The Chao Center is a new research oriented center, whose staff is housed in various locations on campus including Fondren Library, Rayzor Hall and the Humanities Building. Though the Chao Center is separate from the Asian Studies program, they will continue to work closely together, Barlow said.

The overarching focus this year is on the transnationalism movement ideas, people, products and technology moving across borders which makes Asian Studies at Rice distinctive, Barlow said.

"When people are studying Asia, their interest and expertise tend to stop at the national border," Barlow said. "What has been significant about our focus from the very beginning is our emphasis on movement through borders."

The Chao Center plans to develop a seminar series on transnationalism, expected to last a year or two, which will help define and refine ways to analyze the term's various uses.

"I subscribe to Google Alert for the term transnationalism and have seen it used in many ways," Barlow said. "If we work together in a discourse community, then we can get a working definition of what we mean or don't mean [by transnationalism]."

Michele Verma, the new assistant director of the Chao Center also hired this month, said the seminar series seeks to identify the historical development of the term as well as its usages. She said she hopes to see students, researchers and faculty alike from a variety of disciplines at the seminars.

"I think you're going to find transnationalism as a key term in every discipline because it's fundamentally about crossing borders, whether you are talking about people, goods, ideas, finance or other things," Verma said, whose background is on the Indian diaspora. "One of my interests is the development of religious practice among migrants and the kinds of attachments they may have to one or more homelands."

Other terms caught in the fray include internationalism and globalization, which are used pervasively but sometimes in the wrong context. For instance, Barlow suggested transnationalism is a more accurate term to use in certain area of studies like migration. She stressed the importance of using words precisely.

"If we consider migration cross-border Mexico or the transmigration of Chinese from Taiwan, Indonesia or Vietnam into this community, transnationalism would be a better word than globalization," Barlow said. "We need a way of understanding why we put so much emphasis on the relationship between countries."

The transnational theme seems to be embedded in Barlow's own life. While at the University of Washington, Barlow noticed how traditional Asian studies departments focus on area studies with little collaboration across national boundaries.

"I belonged to the China program, and my other colleague belonged to the Indonesian program," Barlow said. "We had no institutionalized way of talking across borders." With funding from the Rockefeller Grant in Humanities, Barlow experimented with ways of talking across national boundaries with specialists on common topics such as war trauma and revolutionary trauma.

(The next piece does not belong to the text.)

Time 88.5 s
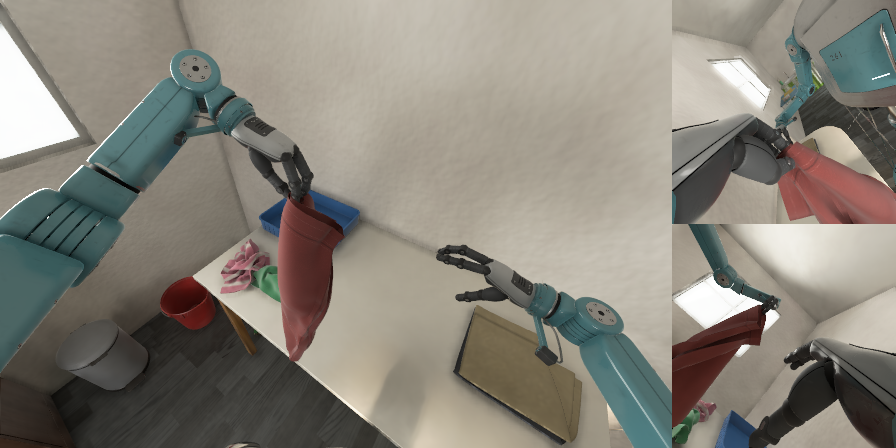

Trauma seems to be a common recurring theme in Barlow's work. She is the founding senior editor of the academic journal, positions: east asia culture critique, which recently won the "Best Special Issue" on War Trauma in December 2008. It is the publication's second award from the Council of Editors of Learned Journals of the Modern Languages Association.

The award-winning issue focused on what trauma is and examined how it is dealt with in Asia.

"A lot of people who talk about post-WWII trauma think of the United States and Europe," said Meagan Williams, associate editor of positions. "The Asia focus kind of gets lost."

Published three times a year, the journal's upcoming themes will include "Philosophy and the Political in Wartime Japan, 1931-1945" and "The Cultural 'State' of Contemporary Taiwan."

Barlow founded the journal 17 years ago to provide space for cultural, artistic and philosophical expression, since Asian Studies at the time was primarily focused on social sciences.